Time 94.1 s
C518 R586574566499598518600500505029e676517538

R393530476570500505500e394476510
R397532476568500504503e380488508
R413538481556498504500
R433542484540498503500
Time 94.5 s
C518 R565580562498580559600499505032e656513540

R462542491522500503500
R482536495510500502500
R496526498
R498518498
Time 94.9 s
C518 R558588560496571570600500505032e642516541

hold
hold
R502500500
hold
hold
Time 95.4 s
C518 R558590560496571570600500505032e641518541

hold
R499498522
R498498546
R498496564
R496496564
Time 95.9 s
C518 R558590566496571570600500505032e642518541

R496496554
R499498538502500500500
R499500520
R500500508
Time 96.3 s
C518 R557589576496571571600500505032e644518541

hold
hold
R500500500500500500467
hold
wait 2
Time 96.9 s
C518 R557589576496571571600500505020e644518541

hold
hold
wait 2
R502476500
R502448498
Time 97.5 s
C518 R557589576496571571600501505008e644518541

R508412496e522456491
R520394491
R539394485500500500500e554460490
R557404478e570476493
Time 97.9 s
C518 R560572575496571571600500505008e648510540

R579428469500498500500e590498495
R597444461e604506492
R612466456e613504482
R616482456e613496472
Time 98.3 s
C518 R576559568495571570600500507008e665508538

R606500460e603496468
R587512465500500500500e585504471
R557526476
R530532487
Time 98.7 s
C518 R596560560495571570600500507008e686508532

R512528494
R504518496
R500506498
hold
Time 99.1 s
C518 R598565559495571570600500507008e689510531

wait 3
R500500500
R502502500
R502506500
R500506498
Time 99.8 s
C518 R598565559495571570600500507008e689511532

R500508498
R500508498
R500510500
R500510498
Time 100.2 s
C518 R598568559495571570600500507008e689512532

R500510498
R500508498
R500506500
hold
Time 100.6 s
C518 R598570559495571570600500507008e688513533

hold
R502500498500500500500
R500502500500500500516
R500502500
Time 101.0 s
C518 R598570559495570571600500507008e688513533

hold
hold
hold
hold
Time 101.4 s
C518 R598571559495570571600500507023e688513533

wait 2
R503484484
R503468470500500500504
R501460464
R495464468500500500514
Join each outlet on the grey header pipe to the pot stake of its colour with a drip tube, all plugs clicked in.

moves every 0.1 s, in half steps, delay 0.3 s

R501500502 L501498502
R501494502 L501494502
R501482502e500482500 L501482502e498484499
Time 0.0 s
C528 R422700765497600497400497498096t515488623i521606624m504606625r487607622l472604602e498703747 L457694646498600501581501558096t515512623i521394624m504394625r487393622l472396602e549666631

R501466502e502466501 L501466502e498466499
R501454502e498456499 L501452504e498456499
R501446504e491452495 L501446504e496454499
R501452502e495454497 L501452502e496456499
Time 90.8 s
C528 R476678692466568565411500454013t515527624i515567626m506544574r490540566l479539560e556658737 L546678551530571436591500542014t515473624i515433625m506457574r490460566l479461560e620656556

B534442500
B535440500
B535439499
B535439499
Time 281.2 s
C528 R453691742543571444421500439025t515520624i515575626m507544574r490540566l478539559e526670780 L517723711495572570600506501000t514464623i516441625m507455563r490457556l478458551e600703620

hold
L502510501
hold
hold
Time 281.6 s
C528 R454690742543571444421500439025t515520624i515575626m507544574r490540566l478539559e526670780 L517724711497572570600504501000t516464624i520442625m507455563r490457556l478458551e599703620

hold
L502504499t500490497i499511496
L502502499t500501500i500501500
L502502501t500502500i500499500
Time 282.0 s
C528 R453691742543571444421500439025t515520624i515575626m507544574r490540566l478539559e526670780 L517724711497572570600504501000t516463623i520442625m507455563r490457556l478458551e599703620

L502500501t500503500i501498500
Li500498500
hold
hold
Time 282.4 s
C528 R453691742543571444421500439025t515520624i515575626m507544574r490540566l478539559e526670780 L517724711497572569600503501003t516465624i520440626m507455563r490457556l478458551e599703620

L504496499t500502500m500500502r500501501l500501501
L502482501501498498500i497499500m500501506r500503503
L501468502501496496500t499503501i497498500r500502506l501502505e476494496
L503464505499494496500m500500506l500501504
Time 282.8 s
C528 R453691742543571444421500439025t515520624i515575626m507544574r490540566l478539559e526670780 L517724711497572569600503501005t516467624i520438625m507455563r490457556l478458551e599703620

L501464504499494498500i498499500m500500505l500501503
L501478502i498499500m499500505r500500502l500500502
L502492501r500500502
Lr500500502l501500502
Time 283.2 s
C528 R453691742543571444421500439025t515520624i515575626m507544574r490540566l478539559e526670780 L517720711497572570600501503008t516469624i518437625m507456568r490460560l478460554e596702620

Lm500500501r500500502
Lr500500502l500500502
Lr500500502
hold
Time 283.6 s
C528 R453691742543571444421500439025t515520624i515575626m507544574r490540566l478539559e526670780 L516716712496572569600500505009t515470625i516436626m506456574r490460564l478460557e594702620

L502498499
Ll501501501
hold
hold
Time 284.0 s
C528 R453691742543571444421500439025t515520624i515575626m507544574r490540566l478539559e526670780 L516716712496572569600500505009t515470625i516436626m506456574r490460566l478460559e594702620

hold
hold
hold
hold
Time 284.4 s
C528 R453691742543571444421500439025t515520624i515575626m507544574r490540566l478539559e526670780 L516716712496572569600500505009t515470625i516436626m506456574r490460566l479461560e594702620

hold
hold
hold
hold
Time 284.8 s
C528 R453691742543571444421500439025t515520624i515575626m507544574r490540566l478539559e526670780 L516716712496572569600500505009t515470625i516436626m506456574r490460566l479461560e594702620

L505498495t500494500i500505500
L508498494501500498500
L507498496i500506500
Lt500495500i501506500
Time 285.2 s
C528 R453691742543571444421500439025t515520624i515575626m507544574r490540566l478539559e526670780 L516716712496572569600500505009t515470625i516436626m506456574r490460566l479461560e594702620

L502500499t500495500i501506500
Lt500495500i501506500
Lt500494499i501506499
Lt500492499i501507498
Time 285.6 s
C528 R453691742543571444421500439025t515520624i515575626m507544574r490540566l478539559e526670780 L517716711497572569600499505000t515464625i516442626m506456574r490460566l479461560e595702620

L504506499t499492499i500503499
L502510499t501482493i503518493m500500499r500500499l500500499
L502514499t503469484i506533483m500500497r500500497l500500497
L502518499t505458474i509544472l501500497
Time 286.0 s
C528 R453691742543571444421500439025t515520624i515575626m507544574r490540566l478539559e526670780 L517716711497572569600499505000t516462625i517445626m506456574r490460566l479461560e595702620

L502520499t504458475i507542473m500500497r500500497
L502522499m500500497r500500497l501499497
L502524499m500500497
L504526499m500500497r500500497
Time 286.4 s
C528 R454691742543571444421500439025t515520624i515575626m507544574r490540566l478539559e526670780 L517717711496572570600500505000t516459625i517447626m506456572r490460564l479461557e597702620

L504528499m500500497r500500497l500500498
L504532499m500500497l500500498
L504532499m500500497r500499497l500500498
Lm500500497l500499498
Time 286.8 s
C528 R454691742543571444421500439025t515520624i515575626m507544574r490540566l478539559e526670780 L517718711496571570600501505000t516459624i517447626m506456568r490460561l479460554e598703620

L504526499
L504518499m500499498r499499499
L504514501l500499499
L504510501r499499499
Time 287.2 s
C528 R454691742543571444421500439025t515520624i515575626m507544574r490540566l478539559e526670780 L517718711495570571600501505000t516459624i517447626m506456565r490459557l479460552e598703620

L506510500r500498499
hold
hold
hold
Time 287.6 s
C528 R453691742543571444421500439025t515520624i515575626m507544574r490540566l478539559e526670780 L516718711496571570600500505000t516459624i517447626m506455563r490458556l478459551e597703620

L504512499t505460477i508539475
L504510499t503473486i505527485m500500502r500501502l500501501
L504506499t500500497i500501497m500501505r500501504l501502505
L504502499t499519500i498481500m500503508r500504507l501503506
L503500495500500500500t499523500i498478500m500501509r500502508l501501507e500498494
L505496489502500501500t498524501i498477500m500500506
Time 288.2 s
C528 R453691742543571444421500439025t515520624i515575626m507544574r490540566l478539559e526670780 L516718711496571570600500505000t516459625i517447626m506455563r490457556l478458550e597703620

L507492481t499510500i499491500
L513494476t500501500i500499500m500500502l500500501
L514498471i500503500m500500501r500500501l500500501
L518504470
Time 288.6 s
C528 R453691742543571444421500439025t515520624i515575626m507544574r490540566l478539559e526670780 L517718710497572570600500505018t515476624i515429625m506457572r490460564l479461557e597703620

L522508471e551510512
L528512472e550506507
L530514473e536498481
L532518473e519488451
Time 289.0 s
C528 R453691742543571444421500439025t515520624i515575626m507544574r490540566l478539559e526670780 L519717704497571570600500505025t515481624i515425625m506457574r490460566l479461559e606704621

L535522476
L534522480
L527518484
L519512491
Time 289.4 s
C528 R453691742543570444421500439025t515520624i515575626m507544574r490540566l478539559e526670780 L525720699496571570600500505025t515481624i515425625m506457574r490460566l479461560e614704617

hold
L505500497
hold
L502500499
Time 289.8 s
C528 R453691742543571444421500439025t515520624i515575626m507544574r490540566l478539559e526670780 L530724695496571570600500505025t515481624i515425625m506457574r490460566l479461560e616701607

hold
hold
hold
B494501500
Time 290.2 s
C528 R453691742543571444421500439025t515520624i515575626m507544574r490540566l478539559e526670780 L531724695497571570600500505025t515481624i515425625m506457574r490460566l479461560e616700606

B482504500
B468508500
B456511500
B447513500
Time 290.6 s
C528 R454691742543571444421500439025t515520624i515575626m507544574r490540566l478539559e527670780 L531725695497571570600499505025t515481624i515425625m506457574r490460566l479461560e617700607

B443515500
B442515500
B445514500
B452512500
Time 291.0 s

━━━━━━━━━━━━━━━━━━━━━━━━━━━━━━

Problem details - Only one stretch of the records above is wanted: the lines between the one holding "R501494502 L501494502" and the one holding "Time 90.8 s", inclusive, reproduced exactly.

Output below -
R501494502 L501494502
R501482502e500482500 L501482502e498484499
Time 0.0 s
C528 R422700765497600497400497498096t515488623i521606624m504606625r487607622l472604602e498703747 L457694646498600501581501558096t515512623i521394624m504394625r487393622l472396602e549666631

R501466502e502466501 L501466502e498466499
R501454502e498456499 L501452504e498456499
R501446504e491452495 L501446504e496454499
R501452502e495454497 L501452502e496456499
Time 90.8 s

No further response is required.